El legado de Ana Muller

Playa de San Lorenzo. /
Playa de San Lorenzo.

Se trata de 4.529 fotografías tomadas en Asturias entre los años 1976 y 1995

M. F. ANTUÑA GIJÓN.

Son 4.529 fotografías captadas en Asturias entre 1976 y 1995 por el objetivo de la fotógrafa Ana Muller (Madrid, 1948), hija del fotógrafo húngaro afincado en Asturias Nicolás Muller (Orosháza, 1913- Llanes, 2000). Ella como pocos ha recorrido Asturias disparando contra sus paisajes, sus tradiciones y también sus espacios industriales, y ella ha querido que su ingente colección de imágenes del ayer quedé conservada en lugar seguro. La fototeca del Museo del Pueblo de Asturias ha sido el lugar elegido para depositar la donación de Muller.

«Si hago una donación de las fotos que tengo de Asturias es porque creo que el mejor sitio para que estén es el museo, de modo que estoy honrada de que estén ahí, al alcance de quien quiera usarlas», afirma Muller. Y añade: «Son fotos que reflejan años pasados, cosas que ya no están y han cambiado y otras que permanecen».

Tienen las imágenes un valor documental innegable, aunque Ana Muller no quiero apuntarse méritos: «No sé si es importante, es una mirada sin mayores pretensiones». Por el momento, aún es pronto para saber si en el futuro podrá componerse con ella alguna exposición con ese cuarto de siglo de fotografía hecha en Asturias. «Eso ya depende de Juaco (López, el director del museo), que siempre da buen uso del material, yo no tengo opinión, el museo decide».

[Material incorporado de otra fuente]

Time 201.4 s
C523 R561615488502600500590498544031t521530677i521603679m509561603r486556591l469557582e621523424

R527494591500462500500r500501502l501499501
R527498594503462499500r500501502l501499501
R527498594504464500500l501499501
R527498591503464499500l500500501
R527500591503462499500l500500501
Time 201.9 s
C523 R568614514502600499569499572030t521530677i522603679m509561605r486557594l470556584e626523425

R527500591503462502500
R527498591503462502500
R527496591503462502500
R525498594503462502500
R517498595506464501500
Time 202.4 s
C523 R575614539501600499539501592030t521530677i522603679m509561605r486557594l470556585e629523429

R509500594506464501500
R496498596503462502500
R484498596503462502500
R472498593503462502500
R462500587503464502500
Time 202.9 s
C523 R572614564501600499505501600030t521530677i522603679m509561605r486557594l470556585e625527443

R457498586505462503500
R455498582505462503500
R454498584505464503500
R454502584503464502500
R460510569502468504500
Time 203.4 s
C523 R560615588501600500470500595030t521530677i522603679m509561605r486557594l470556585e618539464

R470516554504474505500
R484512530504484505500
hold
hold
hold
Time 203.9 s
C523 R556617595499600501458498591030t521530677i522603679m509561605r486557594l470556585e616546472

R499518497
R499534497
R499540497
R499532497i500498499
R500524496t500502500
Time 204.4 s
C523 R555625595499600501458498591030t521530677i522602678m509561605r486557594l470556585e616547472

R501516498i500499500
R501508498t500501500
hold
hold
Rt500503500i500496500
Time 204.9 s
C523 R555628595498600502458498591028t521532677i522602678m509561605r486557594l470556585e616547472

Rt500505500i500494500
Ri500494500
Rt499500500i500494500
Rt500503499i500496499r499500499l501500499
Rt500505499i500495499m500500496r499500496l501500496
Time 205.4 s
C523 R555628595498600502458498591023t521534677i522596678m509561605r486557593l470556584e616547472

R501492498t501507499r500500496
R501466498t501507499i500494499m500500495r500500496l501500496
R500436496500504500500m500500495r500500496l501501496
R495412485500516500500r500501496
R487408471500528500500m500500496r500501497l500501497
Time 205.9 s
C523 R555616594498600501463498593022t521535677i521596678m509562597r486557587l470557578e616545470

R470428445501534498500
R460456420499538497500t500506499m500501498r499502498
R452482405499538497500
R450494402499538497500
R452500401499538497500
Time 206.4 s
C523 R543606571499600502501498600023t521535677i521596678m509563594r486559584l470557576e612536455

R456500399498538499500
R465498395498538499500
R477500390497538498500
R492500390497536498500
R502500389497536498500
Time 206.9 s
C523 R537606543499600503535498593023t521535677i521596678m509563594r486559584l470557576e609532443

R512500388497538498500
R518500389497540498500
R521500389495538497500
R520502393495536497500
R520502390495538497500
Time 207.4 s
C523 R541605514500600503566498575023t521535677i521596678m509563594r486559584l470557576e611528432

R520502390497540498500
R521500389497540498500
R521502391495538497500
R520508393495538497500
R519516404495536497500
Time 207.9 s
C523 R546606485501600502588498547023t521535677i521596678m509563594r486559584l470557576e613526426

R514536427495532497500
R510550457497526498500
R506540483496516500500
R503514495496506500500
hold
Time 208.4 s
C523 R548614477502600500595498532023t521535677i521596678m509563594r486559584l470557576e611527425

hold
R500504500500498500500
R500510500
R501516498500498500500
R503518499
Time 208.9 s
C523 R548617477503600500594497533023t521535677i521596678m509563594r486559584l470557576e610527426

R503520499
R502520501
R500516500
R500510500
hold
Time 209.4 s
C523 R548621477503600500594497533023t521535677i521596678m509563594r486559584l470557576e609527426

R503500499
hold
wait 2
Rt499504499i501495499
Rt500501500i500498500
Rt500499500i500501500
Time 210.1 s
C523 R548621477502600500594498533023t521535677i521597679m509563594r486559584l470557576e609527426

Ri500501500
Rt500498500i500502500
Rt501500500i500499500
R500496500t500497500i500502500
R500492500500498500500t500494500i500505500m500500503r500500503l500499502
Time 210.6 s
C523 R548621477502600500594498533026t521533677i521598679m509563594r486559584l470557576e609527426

La mayor parte de las fotografías son diapositivas de 35 milímetros y de 6x6 y 6x17 cm. Se completa la coleccion con 114 negativos de color de 6x6 y con 57 negativos de blanco y negro de 35 mm, entre los que aparecen instantáneas del Día de la Cultura de 1976. También se conservan imágenes del diario 'Asturias', en el que Muller trabajó como fotoperiodista.

La trayectoria de Anna Muller en el mundo de la imagen se inició con trece años, cuando comenzó a trabajar junto a su padre en el estudio que este regentaba en la madrileña calle Serrano. En el año 1975 se estableció en Oviedo para ejercer como fotógrafa de la Fábrica de Loza de San Claudio y la Constructora Diher. En aquel tiempo hace también retratos que se muestran en la galería el Diañu Burlón. Es en 1978 y 1979 cuando trabaja como reportera para el diario 'Asturias'. En 1980 regresa a Madrid para hacerse cargo del estudio de Serrano tras la jubiliación de su padre. Compagina entonces su tarea como retratista y los reportajes de boda con la fotografía para empresas como Repsol, Ferrovial y Feve. También hizo libros y realizó el seguimiento de obras públicas tan importantes como las del Museo Guggenheim de Bilbao o las remodelaciones de Correos, el Teatro Real o el parque Madrid Río. Además de otras infraestructuras, como el viaducto Pintor Fierros de Novellana, cuyas imágenes formaron parte de un libro.

Muchas de sus fotografías de Asturias fueron encargos para publicaciones, que le permitieron fotografiar toda la geografía de la región. En 1991 publicó el libro 'Asturias. Otra mirada', con textos de José Antonio Mases, y ha sido la autora de las instantáneas de varios libros relacionados con Asturias: 'Un viaje hacia el norte' (1987), con textos de Ramón Nieto; 'Roberto Frassinelli, el alemán de Corao, Asturias, 1845-1887' (1987), de María Cruz Morales Saro; 'Arquitectura de indianos en Asturias' (1987), de María Cruz Morales y Moisés Llordén, y 'Lo moderno de nuevo. Arquitectura en Asturias, 1950-1965 (2014)', de Fernando Nanclares y Nieves Ruiz.